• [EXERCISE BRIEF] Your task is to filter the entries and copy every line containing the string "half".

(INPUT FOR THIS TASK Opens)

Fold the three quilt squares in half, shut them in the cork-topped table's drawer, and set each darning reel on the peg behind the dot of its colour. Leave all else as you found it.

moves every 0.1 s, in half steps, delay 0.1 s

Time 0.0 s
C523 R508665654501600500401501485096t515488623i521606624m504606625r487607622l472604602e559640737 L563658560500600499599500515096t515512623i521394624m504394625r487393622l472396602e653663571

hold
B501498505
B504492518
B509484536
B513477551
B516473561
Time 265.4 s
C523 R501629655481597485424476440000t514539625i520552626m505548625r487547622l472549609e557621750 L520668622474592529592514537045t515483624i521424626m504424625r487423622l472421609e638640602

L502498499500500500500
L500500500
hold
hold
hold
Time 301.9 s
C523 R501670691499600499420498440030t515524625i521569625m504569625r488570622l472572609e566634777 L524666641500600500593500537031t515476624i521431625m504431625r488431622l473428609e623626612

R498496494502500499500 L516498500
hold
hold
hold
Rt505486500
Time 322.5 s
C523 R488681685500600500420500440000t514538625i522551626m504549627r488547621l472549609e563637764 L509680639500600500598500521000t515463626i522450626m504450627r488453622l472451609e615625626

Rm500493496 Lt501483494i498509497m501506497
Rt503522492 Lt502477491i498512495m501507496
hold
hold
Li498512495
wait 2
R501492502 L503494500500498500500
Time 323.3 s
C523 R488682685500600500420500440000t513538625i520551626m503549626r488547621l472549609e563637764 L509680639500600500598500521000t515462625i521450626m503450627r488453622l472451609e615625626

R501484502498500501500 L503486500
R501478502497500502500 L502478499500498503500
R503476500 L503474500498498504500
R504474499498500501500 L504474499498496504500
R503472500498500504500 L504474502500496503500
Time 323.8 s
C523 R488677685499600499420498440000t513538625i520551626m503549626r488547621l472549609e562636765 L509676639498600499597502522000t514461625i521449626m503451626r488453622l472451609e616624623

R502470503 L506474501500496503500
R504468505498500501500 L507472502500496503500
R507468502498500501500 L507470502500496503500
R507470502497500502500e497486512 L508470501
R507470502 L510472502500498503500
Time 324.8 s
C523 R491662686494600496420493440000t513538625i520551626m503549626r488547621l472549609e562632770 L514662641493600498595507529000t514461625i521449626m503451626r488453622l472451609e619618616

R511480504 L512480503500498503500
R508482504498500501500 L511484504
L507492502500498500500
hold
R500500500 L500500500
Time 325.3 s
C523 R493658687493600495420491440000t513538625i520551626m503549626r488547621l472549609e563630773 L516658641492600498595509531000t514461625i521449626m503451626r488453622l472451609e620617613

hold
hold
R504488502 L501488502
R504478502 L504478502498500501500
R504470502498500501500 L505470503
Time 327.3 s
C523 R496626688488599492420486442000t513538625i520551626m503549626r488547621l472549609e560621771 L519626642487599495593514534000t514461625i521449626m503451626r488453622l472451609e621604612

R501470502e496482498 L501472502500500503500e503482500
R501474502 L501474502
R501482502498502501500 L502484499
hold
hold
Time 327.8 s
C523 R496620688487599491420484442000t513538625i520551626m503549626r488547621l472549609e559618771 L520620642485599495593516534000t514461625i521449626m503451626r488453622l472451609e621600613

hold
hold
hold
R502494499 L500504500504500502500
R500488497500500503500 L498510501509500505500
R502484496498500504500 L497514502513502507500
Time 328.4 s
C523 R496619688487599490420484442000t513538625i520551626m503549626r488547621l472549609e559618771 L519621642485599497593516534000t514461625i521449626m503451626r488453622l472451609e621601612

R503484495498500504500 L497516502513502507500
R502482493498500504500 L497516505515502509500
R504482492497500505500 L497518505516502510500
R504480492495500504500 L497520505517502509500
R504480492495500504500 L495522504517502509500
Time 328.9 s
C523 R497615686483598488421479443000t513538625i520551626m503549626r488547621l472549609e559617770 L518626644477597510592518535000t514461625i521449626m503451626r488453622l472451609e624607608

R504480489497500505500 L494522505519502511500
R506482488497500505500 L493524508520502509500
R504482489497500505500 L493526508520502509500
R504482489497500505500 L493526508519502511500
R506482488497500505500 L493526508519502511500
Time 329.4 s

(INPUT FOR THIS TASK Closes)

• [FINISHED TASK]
Fold the three quilt squares in half, shut them in the cork-topped table's drawer, and set each darning reel on the peg behind the dot of its colour. Leave all else as you found it.
moves every 0.1 s, in half steps, delay 0.1 s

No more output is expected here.